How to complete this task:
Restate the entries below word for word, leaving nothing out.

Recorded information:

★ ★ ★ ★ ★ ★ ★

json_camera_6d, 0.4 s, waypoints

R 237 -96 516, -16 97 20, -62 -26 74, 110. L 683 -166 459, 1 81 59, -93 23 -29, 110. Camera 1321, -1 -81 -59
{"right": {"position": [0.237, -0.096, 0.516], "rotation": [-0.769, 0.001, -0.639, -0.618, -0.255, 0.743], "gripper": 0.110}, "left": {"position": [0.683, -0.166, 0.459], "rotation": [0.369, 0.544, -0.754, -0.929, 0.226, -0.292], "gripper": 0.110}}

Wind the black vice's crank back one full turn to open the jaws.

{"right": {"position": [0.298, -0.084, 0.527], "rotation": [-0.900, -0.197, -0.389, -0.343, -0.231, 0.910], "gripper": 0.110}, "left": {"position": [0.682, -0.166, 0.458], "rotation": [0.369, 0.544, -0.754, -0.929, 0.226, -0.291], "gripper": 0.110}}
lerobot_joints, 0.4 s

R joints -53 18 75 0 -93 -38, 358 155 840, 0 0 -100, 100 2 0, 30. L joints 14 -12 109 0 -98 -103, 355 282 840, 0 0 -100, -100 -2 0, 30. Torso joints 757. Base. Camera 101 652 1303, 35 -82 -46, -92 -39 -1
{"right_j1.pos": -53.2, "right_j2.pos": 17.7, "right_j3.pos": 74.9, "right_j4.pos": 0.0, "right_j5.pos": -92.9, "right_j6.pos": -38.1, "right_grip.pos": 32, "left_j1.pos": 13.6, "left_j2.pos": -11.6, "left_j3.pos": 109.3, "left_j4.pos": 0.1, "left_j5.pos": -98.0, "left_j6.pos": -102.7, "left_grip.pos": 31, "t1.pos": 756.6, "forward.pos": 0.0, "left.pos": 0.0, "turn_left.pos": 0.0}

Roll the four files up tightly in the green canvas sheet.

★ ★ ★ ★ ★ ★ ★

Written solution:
json_camera_6d, 0.4 s, waypoints

R 237 -96 516, -16 97 20, -62 -26 74, 110. L 683 -166 459, 1 81 59, -93 23 -29, 110. Camera 1321, -1 -81 -59
{"right": {"position": [0.237, -0.096, 0.516], "rotation": [-0.769, 0.001, -0.639, -0.618, -0.255, 0.743], "gripper": 0.110}, "left": {"position": [0.683, -0.166, 0.459], "rotation": [0.369, 0.544, -0.754, -0.929, 0.226, -0.292], "gripper": 0.110}}

Wind the black vice's crank back one full turn to open the jaws.

{"right": {"position": [0.298, -0.084, 0.527], "rotation": [-0.900, -0.197, -0.389, -0.343, -0.231, 0.910], "gripper": 0.110}, "left": {"position": [0.682, -0.166, 0.458], "rotation": [0.369, 0.544, -0.754, -0.929, 0.226, -0.291], "gripper": 0.110}}
lerobot_joints, 0.4 s

R joints -53 18 75 0 -93 -38, 358 155 840, 0 0 -100, 100 2 0, 30. L joints 14 -12 109 0 -98 -103, 355 282 840, 0 0 -100, -100 -2 0, 30. Torso joints 757. Base. Camera 101 652 1303, 35 -82 -46, -92 -39 -1
{"right_j1.pos": -53.2, "right_j2.pos": 17.7, "right_j3.pos": 74.9, "right_j4.pos": 0.0, "right_j5.pos": -92.9, "right_j6.pos": -38.1, "right_grip.pos": 32, "left_j1.pos": 13.6, "left_j2.pos": -11.6, "left_j3.pos": 109.3, "left_j4.pos": 0.1, "left_j5.pos": -98.0, "left_j6.pos": -102.7, "left_grip.pos": 31, "t1.pos": 756.6, "forward.pos": 0.0, "left.pos": 0.0, "turn_left.pos": 0.0}

Roll the four files up tightly in the green canvas sheet.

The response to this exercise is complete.